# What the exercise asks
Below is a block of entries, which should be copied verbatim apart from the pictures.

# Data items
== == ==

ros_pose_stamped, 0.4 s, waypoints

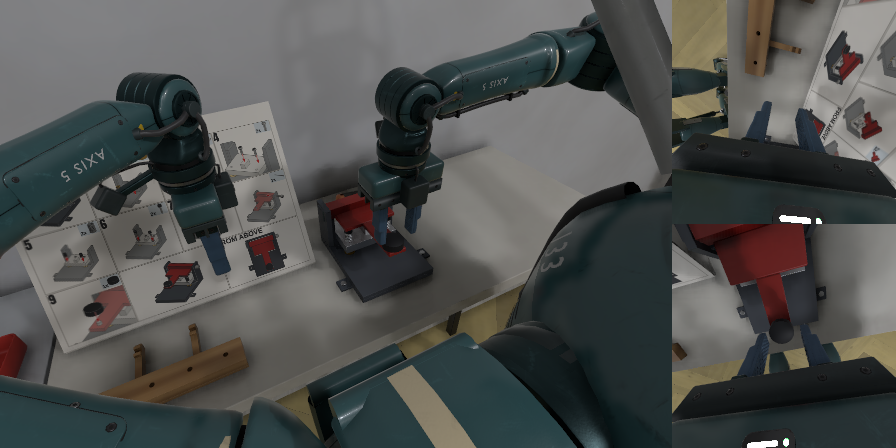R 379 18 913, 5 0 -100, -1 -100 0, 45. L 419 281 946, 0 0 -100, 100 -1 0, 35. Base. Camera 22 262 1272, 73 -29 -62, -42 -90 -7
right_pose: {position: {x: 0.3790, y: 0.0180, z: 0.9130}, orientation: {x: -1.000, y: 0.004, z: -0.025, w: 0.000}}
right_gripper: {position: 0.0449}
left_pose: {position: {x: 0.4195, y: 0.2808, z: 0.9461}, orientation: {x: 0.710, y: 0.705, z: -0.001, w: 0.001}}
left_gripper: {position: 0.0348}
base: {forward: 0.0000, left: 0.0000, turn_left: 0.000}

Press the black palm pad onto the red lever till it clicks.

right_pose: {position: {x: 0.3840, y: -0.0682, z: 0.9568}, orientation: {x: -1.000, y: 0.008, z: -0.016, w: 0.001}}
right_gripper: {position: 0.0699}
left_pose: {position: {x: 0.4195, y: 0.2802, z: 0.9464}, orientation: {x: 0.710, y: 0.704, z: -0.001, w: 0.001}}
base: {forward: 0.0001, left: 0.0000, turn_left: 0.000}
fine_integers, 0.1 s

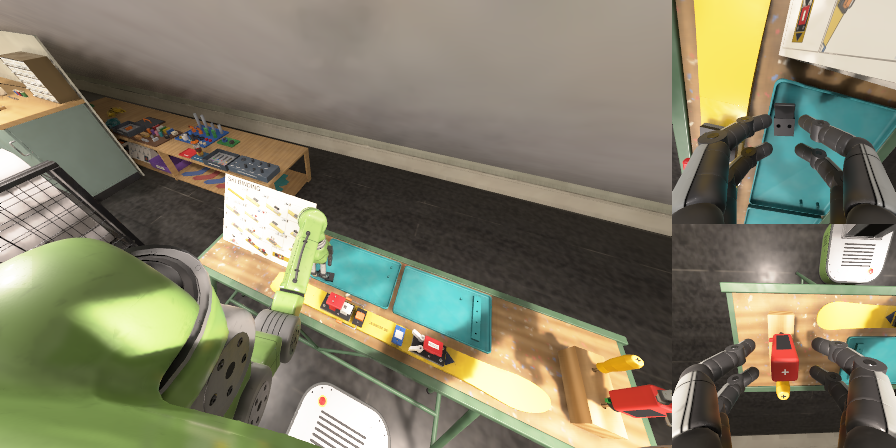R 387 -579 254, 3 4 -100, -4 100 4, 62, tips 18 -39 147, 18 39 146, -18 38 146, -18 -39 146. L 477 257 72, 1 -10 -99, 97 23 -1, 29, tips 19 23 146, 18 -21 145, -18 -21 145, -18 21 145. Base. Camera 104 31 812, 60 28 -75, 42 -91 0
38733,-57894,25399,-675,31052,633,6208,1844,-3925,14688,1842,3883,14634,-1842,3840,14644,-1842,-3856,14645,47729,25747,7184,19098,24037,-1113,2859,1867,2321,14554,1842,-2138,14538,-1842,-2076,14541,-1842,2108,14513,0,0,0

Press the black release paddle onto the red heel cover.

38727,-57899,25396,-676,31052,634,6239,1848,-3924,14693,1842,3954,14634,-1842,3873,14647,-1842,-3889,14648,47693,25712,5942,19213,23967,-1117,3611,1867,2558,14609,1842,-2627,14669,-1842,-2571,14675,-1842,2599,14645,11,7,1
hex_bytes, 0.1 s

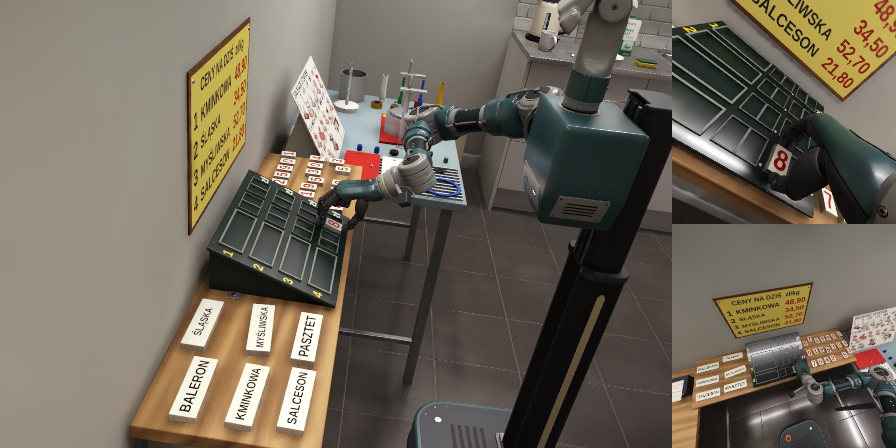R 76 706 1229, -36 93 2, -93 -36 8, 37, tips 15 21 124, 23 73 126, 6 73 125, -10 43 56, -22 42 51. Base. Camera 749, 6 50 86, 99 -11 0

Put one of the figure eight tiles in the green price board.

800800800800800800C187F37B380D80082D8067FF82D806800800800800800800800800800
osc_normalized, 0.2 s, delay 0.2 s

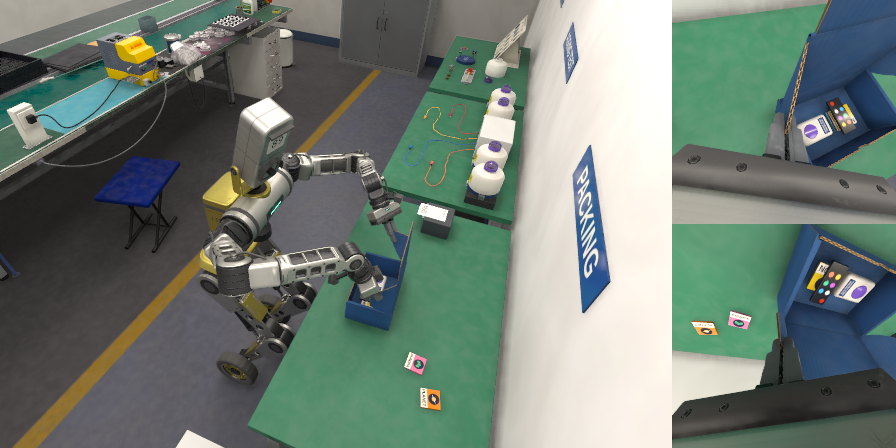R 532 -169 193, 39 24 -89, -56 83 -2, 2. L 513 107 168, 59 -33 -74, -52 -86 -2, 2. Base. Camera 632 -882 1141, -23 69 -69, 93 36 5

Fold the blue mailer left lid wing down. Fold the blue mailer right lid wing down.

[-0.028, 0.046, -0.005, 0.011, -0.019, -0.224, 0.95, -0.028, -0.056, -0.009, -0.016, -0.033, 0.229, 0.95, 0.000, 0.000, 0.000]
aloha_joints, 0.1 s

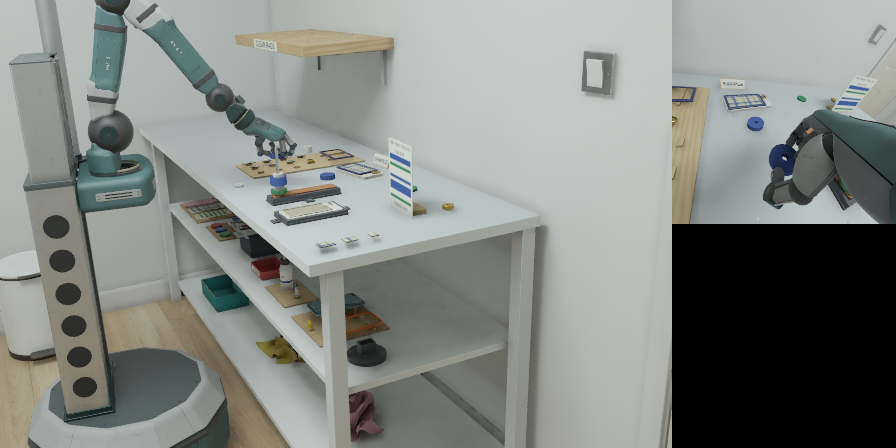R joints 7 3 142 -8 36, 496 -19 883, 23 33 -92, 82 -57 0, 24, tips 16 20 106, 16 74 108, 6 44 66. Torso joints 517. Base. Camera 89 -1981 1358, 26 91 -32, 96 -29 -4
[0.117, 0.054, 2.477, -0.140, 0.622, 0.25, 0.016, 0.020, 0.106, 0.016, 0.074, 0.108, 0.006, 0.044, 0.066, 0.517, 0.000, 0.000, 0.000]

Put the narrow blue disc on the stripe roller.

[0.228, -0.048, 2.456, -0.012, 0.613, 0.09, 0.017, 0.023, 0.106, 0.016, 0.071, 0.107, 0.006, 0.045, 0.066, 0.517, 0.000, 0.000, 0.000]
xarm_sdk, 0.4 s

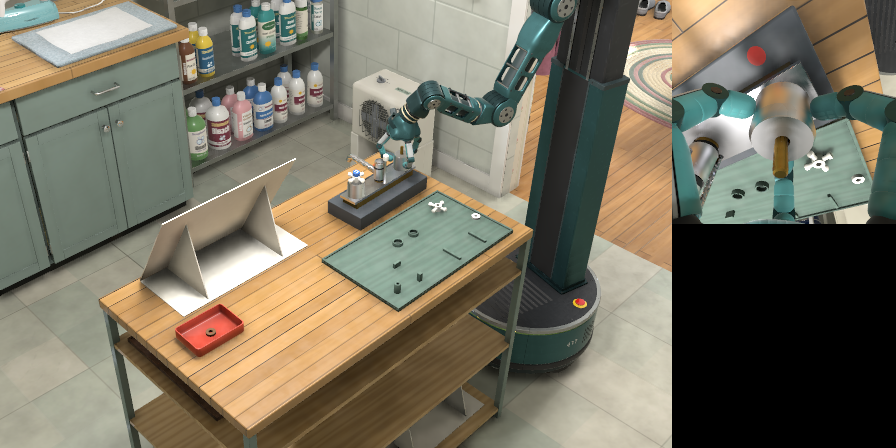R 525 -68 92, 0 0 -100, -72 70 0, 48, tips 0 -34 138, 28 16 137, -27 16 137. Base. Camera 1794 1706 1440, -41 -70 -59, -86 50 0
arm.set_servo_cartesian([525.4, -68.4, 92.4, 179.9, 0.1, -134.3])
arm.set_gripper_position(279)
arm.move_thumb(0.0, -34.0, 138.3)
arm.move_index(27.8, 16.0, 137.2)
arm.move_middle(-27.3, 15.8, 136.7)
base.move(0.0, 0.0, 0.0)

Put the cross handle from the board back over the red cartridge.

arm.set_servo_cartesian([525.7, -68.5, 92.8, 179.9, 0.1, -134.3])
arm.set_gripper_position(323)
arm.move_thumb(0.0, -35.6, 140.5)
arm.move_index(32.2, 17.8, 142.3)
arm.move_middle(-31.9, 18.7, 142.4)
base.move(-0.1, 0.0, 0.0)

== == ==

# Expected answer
ros_pose_stamped, 0.4 s, waypoints

R 379 18 913, 5 0 -100, -1 -100 0, 45. L 419 281 946, 0 0 -100, 100 -1 0, 35. Base. Camera 22 262 1272, 73 -29 -62, -42 -90 -7
right_pose: {position: {x: 0.3790, y: 0.0180, z: 0.9130}, orientation: {x: -1.000, y: 0.004, z: -0.025, w: 0.000}}
right_gripper: {position: 0.0449}
left_pose: {position: {x: 0.4195, y: 0.2808, z: 0.9461}, orientation: {x: 0.710, y: 0.705, z: -0.001, w: 0.001}}
left_gripper: {position: 0.0348}
base: {forward: 0.0000, left: 0.0000, turn_left: 0.000}

Press the black palm pad onto the red lever till it clicks.

right_pose: {position: {x: 0.3840, y: -0.0682, z: 0.9568}, orientation: {x: -1.000, y: 0.008, z: -0.016, w: 0.001}}
right_gripper: {position: 0.0699}
left_pose: {position: {x: 0.4195, y: 0.2802, z: 0.9464}, orientation: {x: 0.710, y: 0.704, z: -0.001, w: 0.001}}
base: {forward: 0.0001, left: 0.0000, turn_left: 0.000}
fine_integers, 0.1 s

R 387 -579 254, 3 4 -100, -4 100 4, 62, tips 18 -39 147, 18 39 146, -18 38 146, -18 -39 146. L 477 257 72, 1 -10 -99, 97 23 -1, 29, tips 19 23 146, 18 -21 145, -18 -21 145, -18 21 145. Base. Camera 104 31 812, 60 28 -75, 42 -91 0
38733,-57894,25399,-675,31052,633,6208,1844,-3925,14688,1842,3883,14634,-1842,3840,14644,-1842,-3856,14645,47729,25747,7184,19098,24037,-1113,2859,1867,2321,14554,1842,-2138,14538,-1842,-2076,14541,-1842,2108,14513,0,0,0

Press the black release paddle onto the red heel cover.

38727,-57899,25396,-676,31052,634,6239,1848,-3924,14693,1842,3954,14634,-1842,3873,14647,-1842,-3889,14648,47693,25712,5942,19213,23967,-1117,3611,1867,2558,14609,1842,-2627,14669,-1842,-2571,14675,-1842,2599,14645,11,7,1
hex_bytes, 0.1 s

R 76 706 1229, -36 93 2, -93 -36 8, 37, tips 15 21 124, 23 73 126, 6 73 125, -10 43 56, -22 42 51. Base. Camera 749, 6 50 86, 99 -11 0

Put one of the figure eight tiles in the green price board.

800800800800800800C187F37B380D80082D8067FF82D806800800800800800800800800800
osc_normalized, 0.2 s, delay 0.2 s

R 532 -169 193, 39 24 -89, -56 83 -2, 2. L 513 107 168, 59 -33 -74, -52 -86 -2, 2. Base. Camera 632 -882 1141, -23 69 -69, 93 36 5

Fold the blue mailer left lid wing down. Fold the blue mailer right lid wing down.

[-0.028, 0.046, -0.005, 0.011, -0.019, -0.224, 0.95, -0.028, -0.056, -0.009, -0.016, -0.033, 0.229, 0.95, 0.000, 0.000, 0.000]
aloha_joints, 0.1 s

R joints 7 3 142 -8 36, 496 -19 883, 23 33 -92, 82 -57 0, 24, tips 16 20 106, 16 74 108, 6 44 66. Torso joints 517. Base. Camera 89 -1981 1358, 26 91 -32, 96 -29 -4
[0.117, 0.054, 2.477, -0.140, 0.622, 0.25, 0.016, 0.020, 0.106, 0.016, 0.074, 0.108, 0.006, 0.044, 0.066, 0.517, 0.000, 0.000, 0.000]

Put the narrow blue disc on the stripe roller.

[0.228, -0.048, 2.456, -0.012, 0.613, 0.09, 0.017, 0.023, 0.106, 0.016, 0.071, 0.107, 0.006, 0.045, 0.066, 0.517, 0.000, 0.000, 0.000]
xarm_sdk, 0.4 s

R 525 -68 92, 0 0 -100, -72 70 0, 48, tips 0 -34 138, 28 16 137, -27 16 137. Base. Camera 1794 1706 1440, -41 -70 -59, -86 50 0
arm.set_servo_cartesian([525.4, -68.4, 92.4, 179.9, 0.1, -134.3])
arm.set_gripper_position(279)
arm.move_thumb(0.0, -34.0, 138.3)
arm.move_index(27.8, 16.0, 137.2)
arm.move_middle(-27.3, 15.8, 136.7)
base.move(0.0, 0.0, 0.0)

Put the cross handle from the board back over the red cartridge.

arm.set_servo_cartesian([525.7, -68.5, 92.8, 179.9, 0.1, -134.3])
arm.set_gripper_position(323)
arm.move_thumb(0.0, -35.6, 140.5)
arm.move_index(32.2, 17.8, 142.3)
arm.move_middle(-31.9, 18.7, 142.4)
base.move(-0.1, 0.0, 0.0)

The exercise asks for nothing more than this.